Hi Phil, of course, it can be measured in both ways. You're talking about a positive or negative correlation of short term returns, which is what most portfolio theory and portfolio construction focuses on.

I could have taken that approach as well, but because I was reacting to typical media commentary I was operating within that paradigm which tends to talk about yield movements and share price movements. Also, the RBA paper that I referred to studied the history of bond yield and share price correlations, not bond and share market returns.

It's just as valid as the other, especially for the point that I was mostly trying to make about how the two assets are not in conflict with one 'right' and the other 'wrong'.
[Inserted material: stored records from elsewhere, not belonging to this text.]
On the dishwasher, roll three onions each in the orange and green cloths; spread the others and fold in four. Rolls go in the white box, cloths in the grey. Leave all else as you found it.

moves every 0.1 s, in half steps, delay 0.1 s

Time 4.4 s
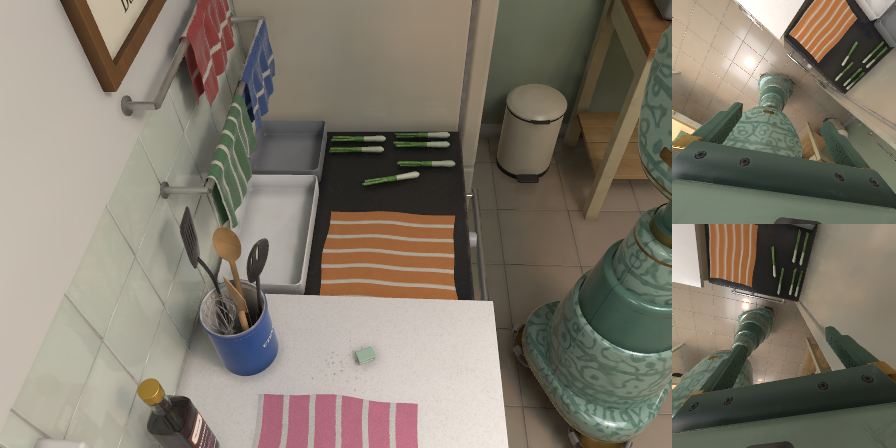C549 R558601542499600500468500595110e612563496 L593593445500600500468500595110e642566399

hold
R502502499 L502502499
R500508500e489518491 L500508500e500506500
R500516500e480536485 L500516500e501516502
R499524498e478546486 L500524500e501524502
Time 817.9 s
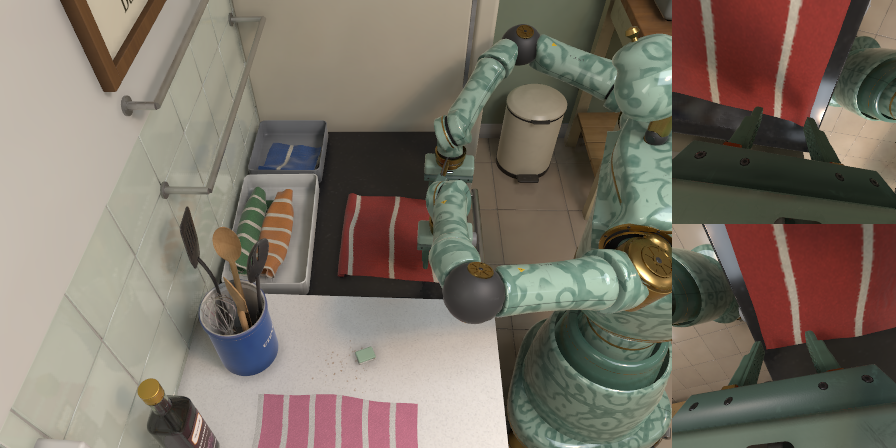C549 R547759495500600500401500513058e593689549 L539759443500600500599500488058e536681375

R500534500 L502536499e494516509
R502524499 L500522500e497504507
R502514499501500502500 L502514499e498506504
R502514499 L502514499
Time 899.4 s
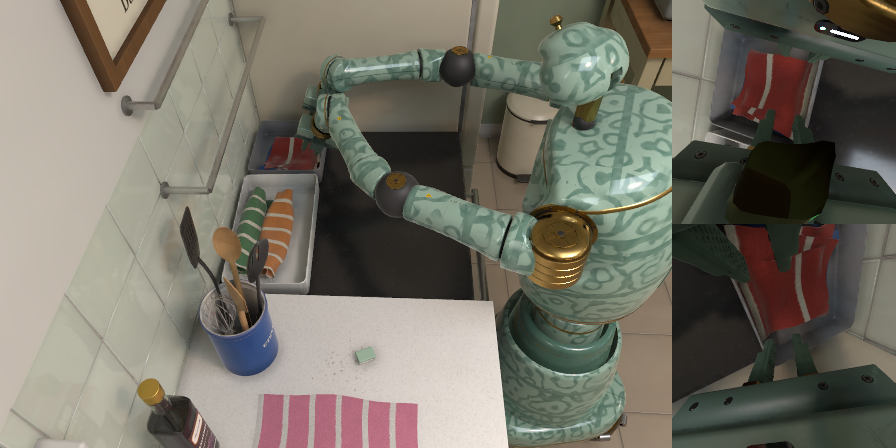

One clarification though about your use of risk on and off. The scenario you depicted - selling bonds to buy shares - would be risk on. It involves selling the low risk asset to buy the high risk asset. It's not that one leg is risk on and the other risk off, it's the combination that determines the risk appetite of the transaction.

Hope that helps.

Phil Kennon
August 18, 2021

Good pick up Warren, buying shares is risk ON. Just testing you there!

Warren Bird
August 19, 2021

Hi again Phil, Steve Miller's article this week continues the theme and uses return correlations. Check it out:

https://www.firstlinks.com.au/us-rate-rises-challenge-diversified-portfolios

Allan Cross
August 15, 2021

I think I understand the concept that when new bonds are issued at a higher or lower yield than previous issues it means that the marketable value of the previous issues change. What I don't get is how that effects the bond ETF's, managed funds etc. Given that an ordinary small investor such as myself can't afford to buy the size of blocks of bonds that are issued, I know of no other way to invest in them, so it would help if the effects could be explained please.

Warren Bird
August 17, 2021

Hi Allan
it's not just new bond issues that result in the market value of existing bonds changing. In fact, the causality works the other way.
Bonds are trading all the time. One fund manager is buying, another is selling, they go through an intermediary investment bank and the yield at which they exchange the bond is - at least for that moment in time - the market level for the yield and price of that bond.
Then when a bond issuer comes to the market to raise funds through a new bond (this is called the primary market), market forces will mean that this new bond has to be priced to yield the same as existing bonds of similar maturity and issue quality. (In reality, new bonds are often of a different maturity to existing bonds and the yield needs to be interpolated between existing bonds either side of the maturity of the new bond.) The point is that it's the secondary market sets the pricing for the primary market, not the other way around.
How it affects ETF's and managed funds is that all the existing bonds that are held in those vehicles need to be repriced daily at the market rate. Otherwise savvy people could buy or sell units in the managed fund at the wrong price, which costs all other holders of the vehicle because the value of what they're left with is reduced by the difference. So, to be fair to everyone, all buying and selling in an ETF or managed fund has to be done at the market rate at the time of the transaction.
I've written a few articles over the years that go into some of these things in more detail. Maybe you'd like to check out:
https://www.firstlinks.com.au/term-deposit-investors-did-not-understand-the-risk
https://www.firstlinks.com.au/idiots-guide-bond-funds
https://www.firstlinks.com.au/differences-direct-bond-funds
https://www.firstlinks.com.au/journey-life-fixed-rate-bond
https://www.firstlinks.com.au/bond-questions-answered

All the best. BTW I fully endorse your decision to use ETFs and managed funds for bond exposure! You need a portfolio, not just a couple of bonds, and the only way - even for personal investors with large sums of money - to do that well is through pooled vehicles. Personally that's how I do it!

George
August 12, 2021

Thanks, Warren, I've always wondered why commentators think bonds and stocks should react to the same factors when they are different assets.